The root SLP node for a reduction-to-scalar operation would
then be .IFN_REDUC_PLUS_SCAL and it would have a single output
lane.  But as said I would want it to handle "partial" reductions
as well, like for SAD pattern detection.  Maybe treating it
as black-box is good enough though - who knows ;)

Thus for now I went with a conservative estimate - I hope
it _is_ conservative in all cases, is it?  (not exactly as can
be seen below)

Well, if all fails adding some entry to vect_cost_for_stmt would
work as well I guess.  We do pass the last stmt of the reduction
and with say vector_reduc_to_scalar the backend could second-guess
the actual operation carried out - but then it would have to,
since the default hook implementations are not selective on
new cost kinds.

> > SPEC CPU 2017 FP with rate workload measurements show (picked
> > fastest runs of three) regressions for 507.cactuBSSN_r (1.5%),
> > 508.namd_r (2.5%), 511.povray_r (2.5%), 526.blender_r (0.5) and
> > 527.cam4_r (2.5%) and improvements for 510.parest_r (5%) and
> > 538.imagick_r (1.5%).  This is with -Ofast -march=znver2 on a Zen2.
> >
> > Statistics on CPU 2017 shows that the overwhelming number of seeds
> > we find are reductions of two lanes (well - that's basically every
> > associative operation).  That means we put a quite high pressure
> > on the SLP discovery process this way.
> >
> > In total we find 583218 seeds we put to SLP discovery out of which
> > 66205 pass that and only 6185 of those make it through
> > code generation checks. 796 of those are discarded because the reduction
> > is part of a larger SLP instance.  4195 of the remaining
> > are deemed not profitable to vectorize and 1194 are finally
> > vectorized.  That's a poor 0.2% rate.
> 
> Oof.

Yeah, that's of course because every single 'plus' is a reduction
of two lanes...

> > Of the 583218 seeds 486826 (83%) have two lanes, 60912 have three (10%),
> > 28181 four (5%), 4808 five, 909 six and there are instances up to 120
> > lanes.
> >
> > There's a set of 54086 candidate seeds we reject because
> > they contain a constant or invariant (not implemented yet) but still
> > have two or more lanes that could be put to SLP discovery.
> 
> It looks like the patch doesn't explicitly forbid 2-element reductions
> and instead relies on the cost model.  Is that right?

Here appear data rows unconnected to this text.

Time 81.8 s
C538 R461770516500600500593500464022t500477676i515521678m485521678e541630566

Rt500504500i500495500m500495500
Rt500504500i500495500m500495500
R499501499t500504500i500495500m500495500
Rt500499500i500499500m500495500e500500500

Yes, because it's the only "seed" we'd start trying to vectorize
like (x[0] * (b[0] + d[0])) + (x[1] * (b[1] + d[1])).  But yes,
I do hope that for plain x[0] + x[1] we either say costing isn't
worthwhile or we generate reasonable code.  On x86_64 it produces
(with generic costing):

        movupd  (%rdi), %xmm1
        movapd  %xmm1, %xmm0
        unpckhpd        %xmm1, %xmm0
        addpd   %xmm1, %xmm0

compared to

        movsd   (%rdi), %xmm0
        addsd   8(%rdi), %xmm0

:/  But this also feels like some missed optimization on RTL.
The x86 backend expands .REDUC_PLUS to full vector operations
here while the last op could have used a addps (pd is chosen
for code size reasons).

> > Bootstrapped and tested on x86_64-unknown-linux-gnu, I've also
> > built and tested SPEC CPU 2017 with -Ofast -march=znver2 successfully.
> >
> > I do think this is good enough(TM) for this point, please speak up
> > if you disagree and/or like to see changes.
> 
> No objection from me FWIW.  Looks like a nice feature :-)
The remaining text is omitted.